Shareholders who made valid proportionate tenders will have such number of shares purchased by Altus Group as would permit such shareholders to maintain their same share ownership percentage as existed prior to completion of the SIB (subject to rounding to avoid the purchase of fractional shares). Approximately 2,518 shares are anticipated to be taken up and purchased pursuant to proportionate tenders.
After giving effect to the SIB, Altus Group expects to have approximately 35,836,266 shares issued and outstanding (net of 187,809 escrowed shares).
The number of shares expected to be purchased, the proration factor, the purchase price and the aggregate purchase price referred to above are preliminary and remain subject to verification by the depositary. Upon take up and payment of the shares purchased, Altus Group will release the final results, including the final proration factor. Payment for the shares accepted for purchase will be made in accordance with the terms of the offer and applicable law.

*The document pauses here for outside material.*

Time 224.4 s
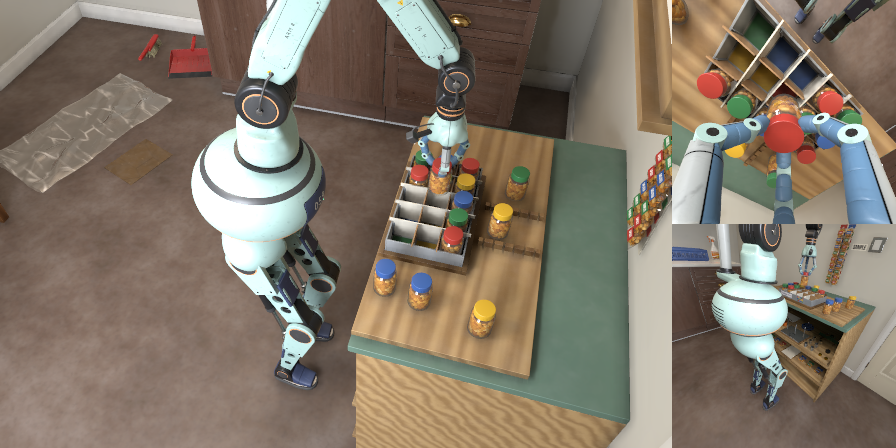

Altus Group has not elected to extend the SIB and the SIB expired on the expiration time, which for greater certainty was at 5 p.m. Toronto time on April 21, 2026.
The full details of the SIB are described in the offer to purchase and issuer bid circular dated March 16, 2026, as well as the related letter of transmittal and notice of guaranteed delivery, copies of which were filed and are available under the company's profile on SEDAR+. Any questions or requests for information regarding the SIB may be directed to the depositary, at 1-800-387-0825 (toll-free in North America), 416-682-3860 or shareholderinquiries@tmx.com, or to the dealer manager, at altussib@rbccm.com.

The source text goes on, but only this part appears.